Palestinians Sue for Use of Road Built for Them
BEIT SIRA, West Bank - Every day, thousands of Israeli drivers speed through the olive-tree-dotted hills and valleys of the West Bank on Highway 443, a popular four-lane roadway connecting Jerusalem and Tel Aviv.
But this convenient commuter shortcut comes at a heavy price for Palestinians.
Since the beginning of the second Palestinian uprising in 2000, only Israelis have been allowed to use the highway because of security concerns - though it is built on Palestinian land and, according to Israeli courts, is meant primarily for the benefit of thousands of Palestinian villagers who live alongside it.

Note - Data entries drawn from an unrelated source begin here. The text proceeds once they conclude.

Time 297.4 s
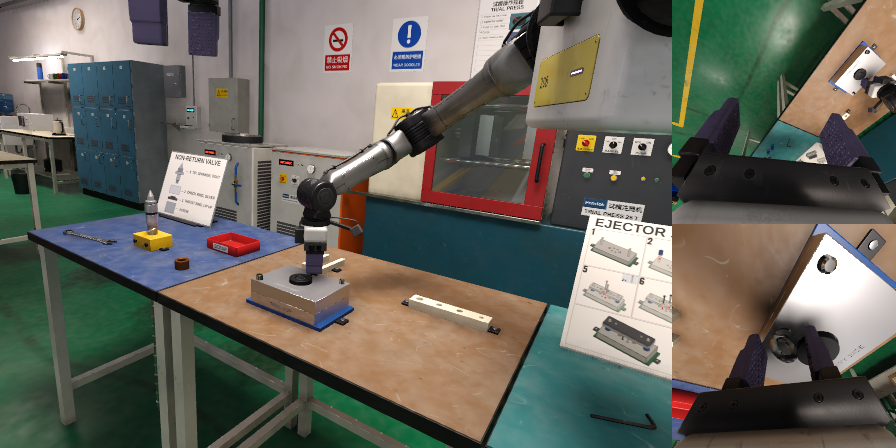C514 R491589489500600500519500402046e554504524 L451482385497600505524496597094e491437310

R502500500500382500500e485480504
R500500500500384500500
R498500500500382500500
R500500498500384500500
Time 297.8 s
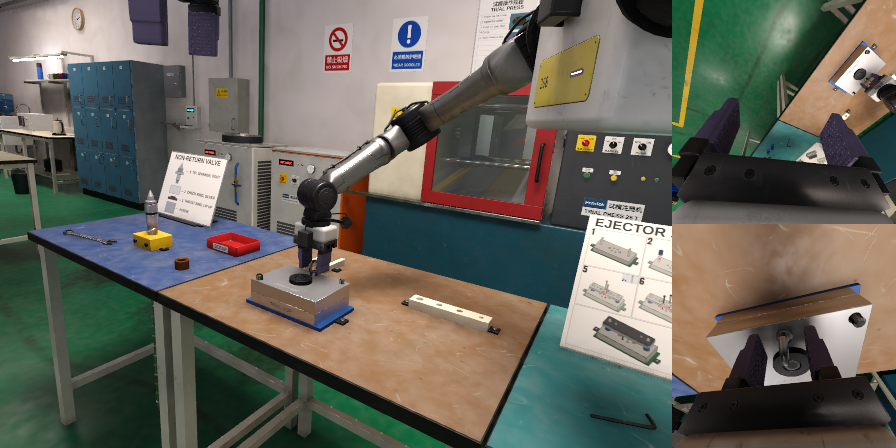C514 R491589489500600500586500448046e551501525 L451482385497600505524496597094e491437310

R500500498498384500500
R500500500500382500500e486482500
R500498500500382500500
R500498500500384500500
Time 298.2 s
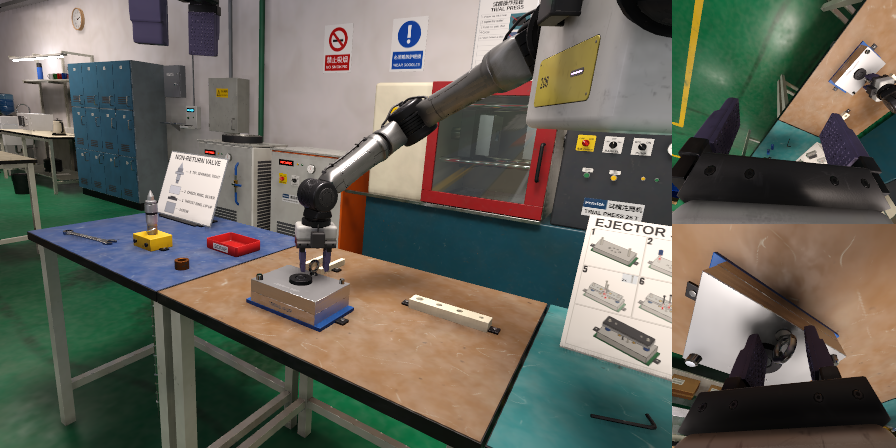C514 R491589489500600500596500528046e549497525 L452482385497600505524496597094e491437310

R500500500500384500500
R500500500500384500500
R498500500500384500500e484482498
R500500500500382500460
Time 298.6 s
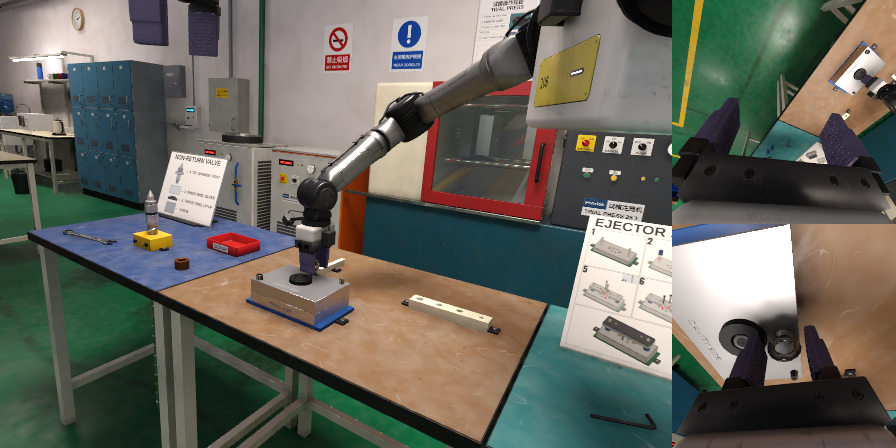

The ban has effectively marooned about 40,000 Palestinians living in a half-dozen villages that have long depended on the 15-mile highway. Residents complain that the closure has ruined their businesses, created frustratingly long and expensive commutes to work and school on back roads, and isolated their communities from emergency and medical services.
Now the Palestinian villagers are taking their grievances to Israel's high court, demanding that Israel reopen the road to them.
The court case, in effect, weighs the demands of an estimated 40,000 Israeli commuters, who use the road daily as a rapid thoroughfare, against the needs of about the same number of Palestinians who relied on the road for their own livelihoods.
After a string of Palestinian attacks against Israeli motorists, Israeli authorities barred Palestinians from driving or walking on 443, and they erected steel gates, concrete barriers, walls and security watchtowers to keep them out.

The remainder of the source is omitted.